What is bintensors? A Complete Guide for Junior College Graduates

In this blog post, we’ll explore bintensors, a binary encoded file format designed for fast storage of models and tensors. This guide is tailored for junior college graduates and above, with a focus on clarity and practicality. We’ll cover installation, usage, file format details, performance benefits, and answer common questions. All content is derived solely from the provided source material, ensuring technical accuracy and authenticity.

Introduction to bintensors

In the realm of machine learning, efficient model storage and loading are crucial. Bintensors emerges as a novel binary file format, offering rapid zero-copy access to models and tensors. Initially developed as an exploration of the safetensors format, bintensors aims to enhance understanding of model distribution across subnets. It maintains similar properties to safetensors but introduces significant performance improvements.

Installation Methods

Using Cargo (for Rust Developers)

Rust developers can easily add bintensors to their projects via Cargo, the Rust package manager. Simply run the following command in your terminal:

cargo add bintensors

This command will download and install the latest version of bintensors, making it available for use in your Rust project.

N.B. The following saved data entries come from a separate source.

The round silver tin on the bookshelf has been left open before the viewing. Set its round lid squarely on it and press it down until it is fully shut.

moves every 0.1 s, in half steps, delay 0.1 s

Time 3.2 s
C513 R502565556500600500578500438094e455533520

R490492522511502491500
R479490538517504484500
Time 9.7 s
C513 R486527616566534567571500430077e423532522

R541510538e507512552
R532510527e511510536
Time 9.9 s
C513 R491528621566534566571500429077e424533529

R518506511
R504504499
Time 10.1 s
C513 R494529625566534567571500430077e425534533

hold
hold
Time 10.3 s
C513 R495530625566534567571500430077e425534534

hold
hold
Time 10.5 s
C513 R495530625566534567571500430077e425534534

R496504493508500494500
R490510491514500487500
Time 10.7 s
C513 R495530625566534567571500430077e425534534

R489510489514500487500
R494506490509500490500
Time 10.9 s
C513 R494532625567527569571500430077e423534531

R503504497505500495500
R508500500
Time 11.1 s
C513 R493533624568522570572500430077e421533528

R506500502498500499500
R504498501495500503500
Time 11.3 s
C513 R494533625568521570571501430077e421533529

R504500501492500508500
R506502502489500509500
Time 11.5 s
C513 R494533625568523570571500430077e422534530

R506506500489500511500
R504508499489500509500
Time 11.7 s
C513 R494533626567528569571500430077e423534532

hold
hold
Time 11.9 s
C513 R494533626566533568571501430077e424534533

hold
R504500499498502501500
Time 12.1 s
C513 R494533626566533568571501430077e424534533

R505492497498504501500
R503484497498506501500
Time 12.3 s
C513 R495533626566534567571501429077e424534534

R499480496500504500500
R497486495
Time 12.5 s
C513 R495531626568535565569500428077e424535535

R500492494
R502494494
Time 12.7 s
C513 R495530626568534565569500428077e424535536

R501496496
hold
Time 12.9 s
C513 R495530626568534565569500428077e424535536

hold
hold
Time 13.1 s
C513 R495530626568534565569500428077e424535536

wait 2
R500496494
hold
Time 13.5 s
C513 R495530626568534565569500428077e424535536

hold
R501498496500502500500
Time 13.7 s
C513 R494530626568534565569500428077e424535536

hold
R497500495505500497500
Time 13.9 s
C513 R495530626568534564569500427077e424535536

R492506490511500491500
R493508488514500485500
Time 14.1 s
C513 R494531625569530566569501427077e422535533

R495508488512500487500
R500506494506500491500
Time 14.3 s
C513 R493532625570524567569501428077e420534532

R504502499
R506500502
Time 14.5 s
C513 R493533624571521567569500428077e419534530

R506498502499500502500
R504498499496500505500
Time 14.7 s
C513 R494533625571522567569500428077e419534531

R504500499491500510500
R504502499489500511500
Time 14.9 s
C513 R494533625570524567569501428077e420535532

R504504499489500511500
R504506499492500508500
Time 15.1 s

Using Pip (for Python Developers)

Python developers can install bintensors using pip, the Python package installer. Execute the following command to install bintensors:

pip install bintensors

After running this command, bintensors will be installed in your Python environment, ready for use in your Python scripts.

From Source Code

If you prefer to install bintensors from the source code, you’ll first need to have Rust installed. You can install Rust by running:

curl --proto '=https' --tlsv1.2 -sSf https://sh.rustup.rs | sh

Update Rust to ensure you’re using the stable version:

rustup update

Next, clone the bintensors repository from GitHub:

git clone https://github.com/GnosisFoundation/bintensors

Navigate to the Python bindings directory and install the required setuptools_rust:

cd bintensors/bindings/python
pip install setuptools_rust

Finally, install bintensors with the following command:

pip install -e .

Basic Usage Examples

Python Example: Saving and Loading Tensors

Here’s a simple Python example demonstrating how to save and load tensors using bintensors:

import torch
from bintensors import safe_open
from bintensors.torch import save_file

# Create some tensor data
tensors = {
   "weight1": torch.zeros((1024, 1024)),
   "weight2": torch.zeros((1024, 1024))
}

# Save tensors to a bintensors file
save_file(tensors, "model.bt")

# Load tensors from the file
tensors = {}
with safe_open("model.bt", framework="pt", device="cpu") as f:
   for key in f.keys():
       tensors[key] = f.get_tensor(key)

In this example, we first create two tensors and save them to a file named “model.bt”. We then use the safe_open function to open the file and load each tensor by iterating over the keys in the file.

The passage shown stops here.